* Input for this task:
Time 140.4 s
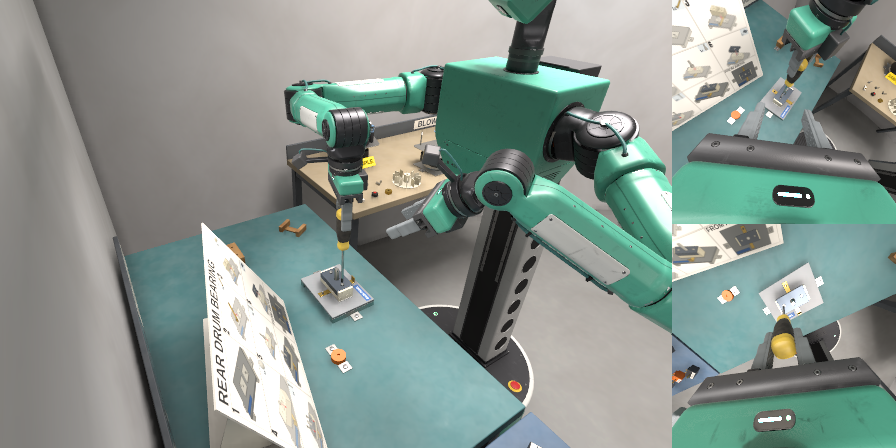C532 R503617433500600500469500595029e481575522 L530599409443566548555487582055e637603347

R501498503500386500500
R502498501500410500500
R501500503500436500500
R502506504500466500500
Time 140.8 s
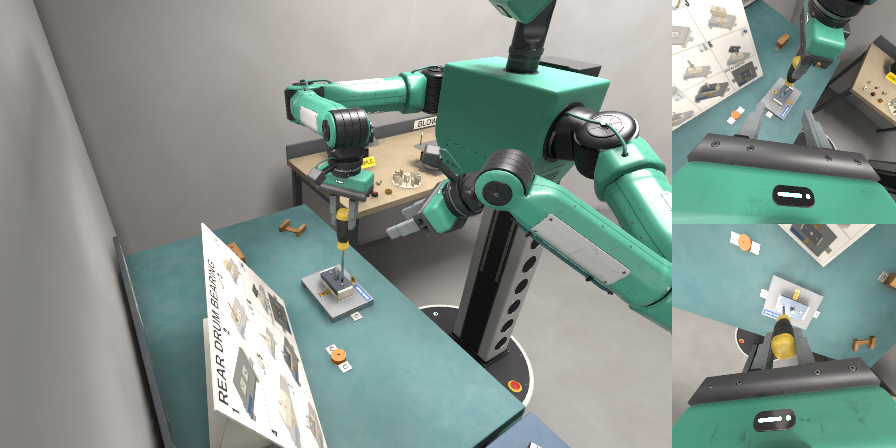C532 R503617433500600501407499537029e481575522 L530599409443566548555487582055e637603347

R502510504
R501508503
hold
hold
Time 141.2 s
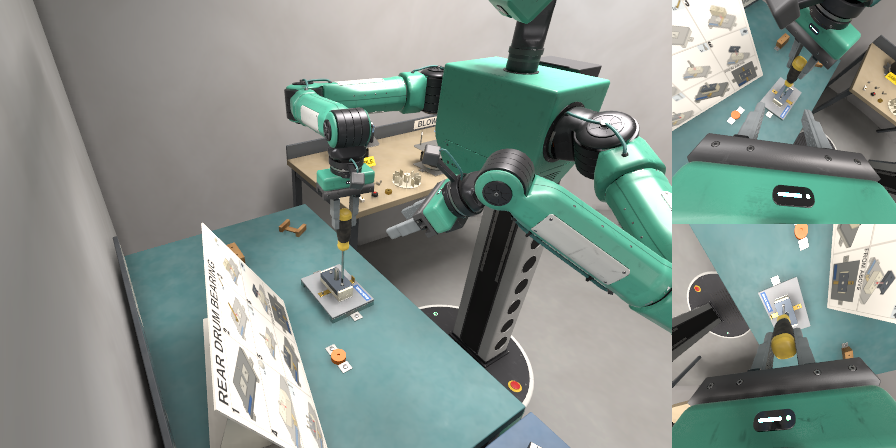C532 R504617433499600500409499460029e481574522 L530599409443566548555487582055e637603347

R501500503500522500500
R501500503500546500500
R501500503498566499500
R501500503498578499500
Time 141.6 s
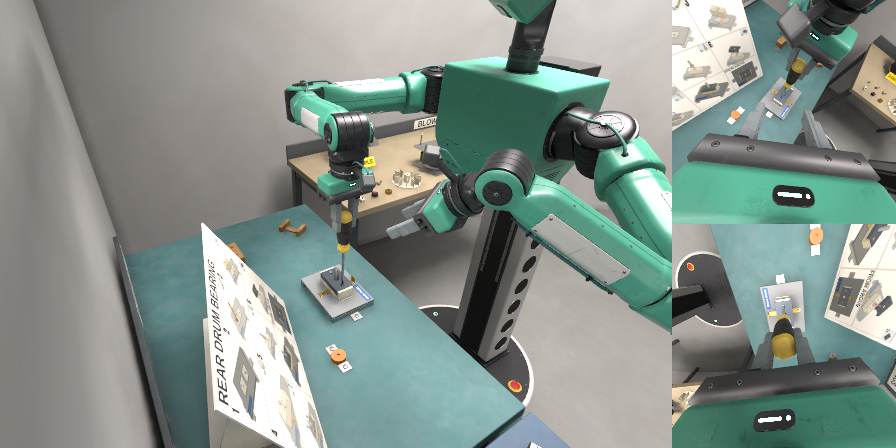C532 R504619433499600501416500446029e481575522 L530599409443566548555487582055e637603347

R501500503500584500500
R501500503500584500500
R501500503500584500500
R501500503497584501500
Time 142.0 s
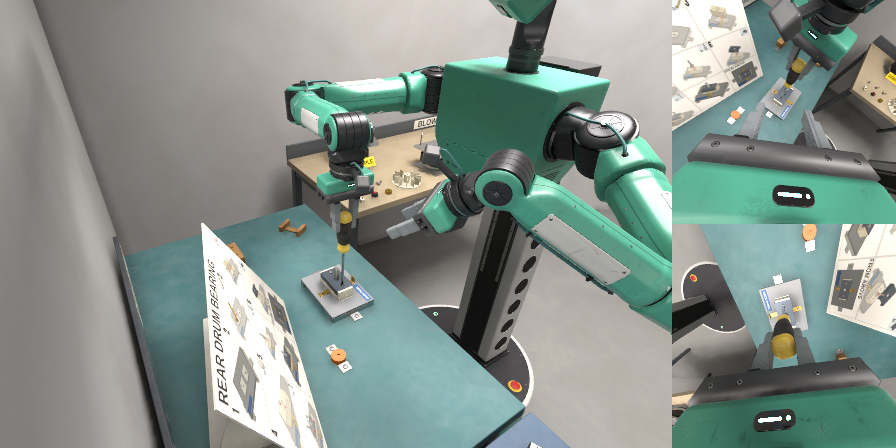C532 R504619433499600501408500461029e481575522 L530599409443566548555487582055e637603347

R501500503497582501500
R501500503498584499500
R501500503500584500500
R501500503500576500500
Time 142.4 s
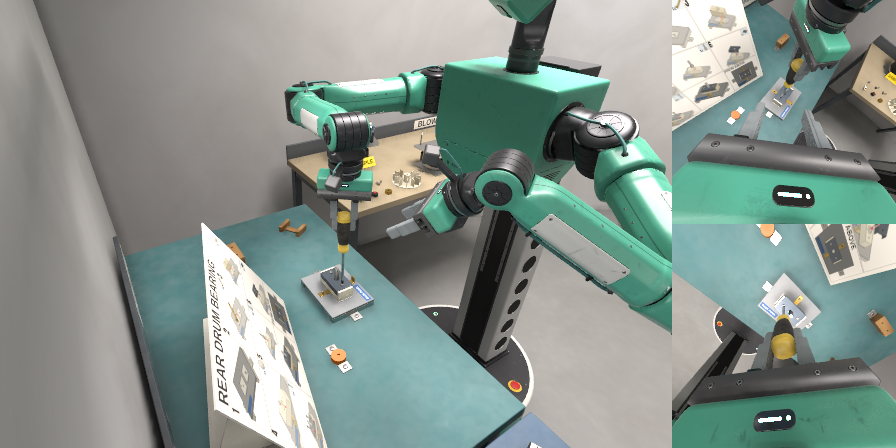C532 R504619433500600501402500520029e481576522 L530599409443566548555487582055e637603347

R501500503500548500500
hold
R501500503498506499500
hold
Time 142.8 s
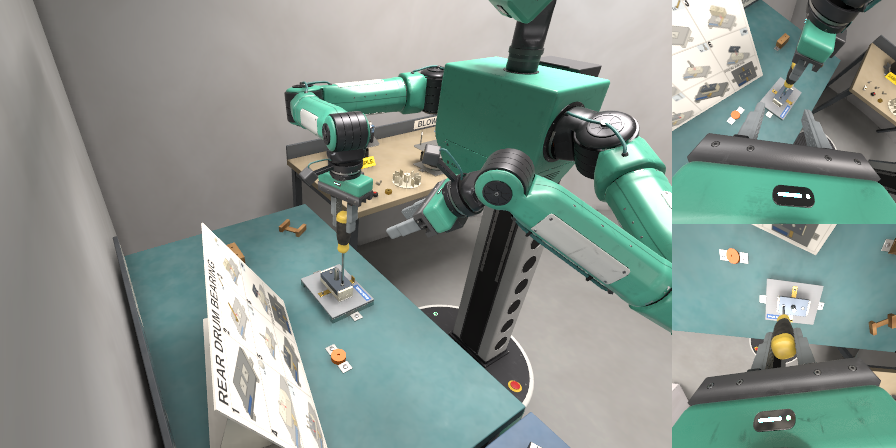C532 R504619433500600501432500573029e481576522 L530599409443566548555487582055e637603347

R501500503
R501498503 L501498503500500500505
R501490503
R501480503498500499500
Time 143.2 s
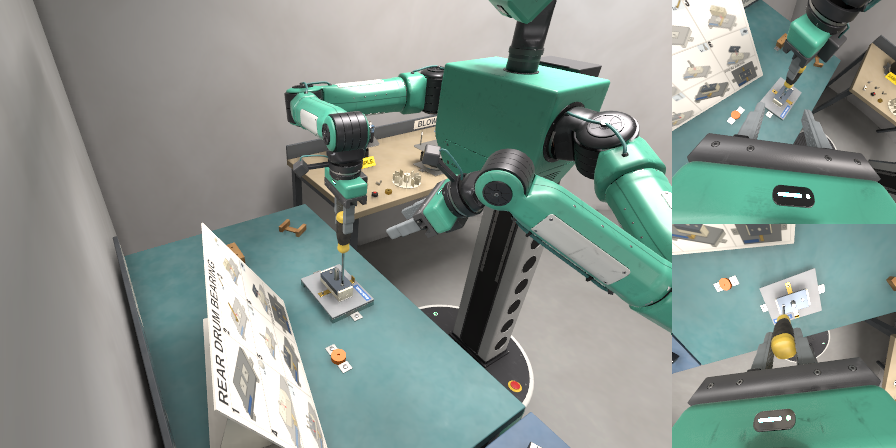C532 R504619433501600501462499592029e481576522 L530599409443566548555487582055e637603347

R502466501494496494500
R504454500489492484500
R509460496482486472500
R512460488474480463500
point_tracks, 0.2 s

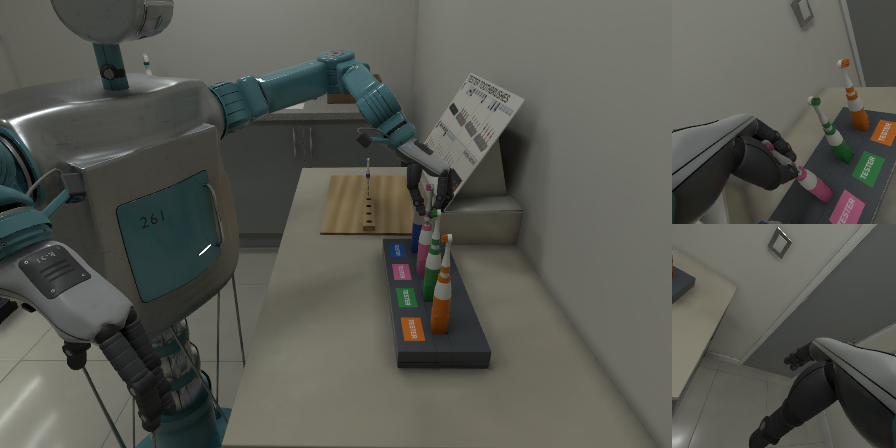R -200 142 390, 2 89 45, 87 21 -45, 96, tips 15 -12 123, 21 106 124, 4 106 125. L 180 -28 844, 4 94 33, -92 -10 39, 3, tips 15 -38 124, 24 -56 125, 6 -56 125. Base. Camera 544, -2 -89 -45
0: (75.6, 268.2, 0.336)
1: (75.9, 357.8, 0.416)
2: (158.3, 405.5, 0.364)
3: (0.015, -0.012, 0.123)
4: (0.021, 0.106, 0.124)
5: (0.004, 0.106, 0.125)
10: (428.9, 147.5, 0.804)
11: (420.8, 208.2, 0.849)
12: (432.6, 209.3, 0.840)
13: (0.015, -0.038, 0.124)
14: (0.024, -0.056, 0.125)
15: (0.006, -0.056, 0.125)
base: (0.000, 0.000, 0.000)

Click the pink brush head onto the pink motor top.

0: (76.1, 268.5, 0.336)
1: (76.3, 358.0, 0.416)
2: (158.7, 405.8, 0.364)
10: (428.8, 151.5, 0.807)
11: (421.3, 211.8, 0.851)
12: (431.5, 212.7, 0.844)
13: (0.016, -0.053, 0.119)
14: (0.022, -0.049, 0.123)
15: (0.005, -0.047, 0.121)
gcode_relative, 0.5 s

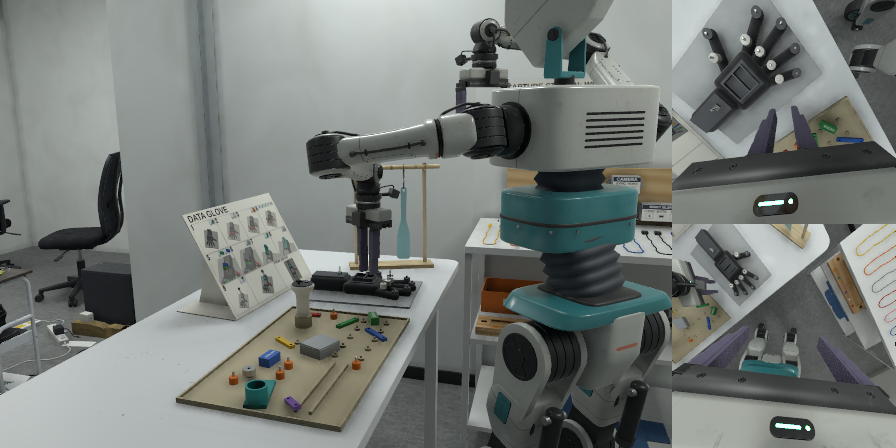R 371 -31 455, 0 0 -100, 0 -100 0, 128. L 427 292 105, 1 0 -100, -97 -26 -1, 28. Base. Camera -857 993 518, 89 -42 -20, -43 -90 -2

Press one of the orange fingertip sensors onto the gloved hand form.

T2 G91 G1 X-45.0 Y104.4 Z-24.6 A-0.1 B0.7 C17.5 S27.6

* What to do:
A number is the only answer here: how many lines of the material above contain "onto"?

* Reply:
2